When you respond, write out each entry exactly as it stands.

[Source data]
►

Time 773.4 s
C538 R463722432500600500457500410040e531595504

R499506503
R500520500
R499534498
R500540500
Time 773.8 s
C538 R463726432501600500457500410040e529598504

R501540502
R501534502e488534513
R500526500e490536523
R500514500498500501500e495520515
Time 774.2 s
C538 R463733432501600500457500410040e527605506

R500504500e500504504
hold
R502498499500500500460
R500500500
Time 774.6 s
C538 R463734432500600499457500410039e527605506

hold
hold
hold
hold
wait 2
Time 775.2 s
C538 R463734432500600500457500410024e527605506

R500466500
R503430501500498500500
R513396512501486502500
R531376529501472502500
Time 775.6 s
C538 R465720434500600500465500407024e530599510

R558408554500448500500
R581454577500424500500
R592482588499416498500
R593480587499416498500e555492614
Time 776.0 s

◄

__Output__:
Time 773.4 s
C538 R463722432500600500457500410040e531595504

R499506503
R500520500
R499534498
R500540500
Time 773.8 s
C538 R463726432501600500457500410040e529598504

R501540502
R501534502e488534513
R500526500e490536523
R500514500498500501500e495520515
Time 774.2 s
C538 R463733432501600500457500410040e527605506

R500504500e500504504
hold
R502498499500500500460
R500500500
Time 774.6 s
C538 R463734432500600499457500410039e527605506

hold
hold
hold
hold
wait 2
Time 775.2 s
C538 R463734432500600500457500410024e527605506

R500466500
R503430501500498500500
R513396512501486502500
R531376529501472502500
Time 775.6 s
C538 R465720434500600500465500407024e530599510

R558408554500448500500
R581454577500424500500
R592482588499416498500
R593480587499416498500e555492614
Time 776.0 s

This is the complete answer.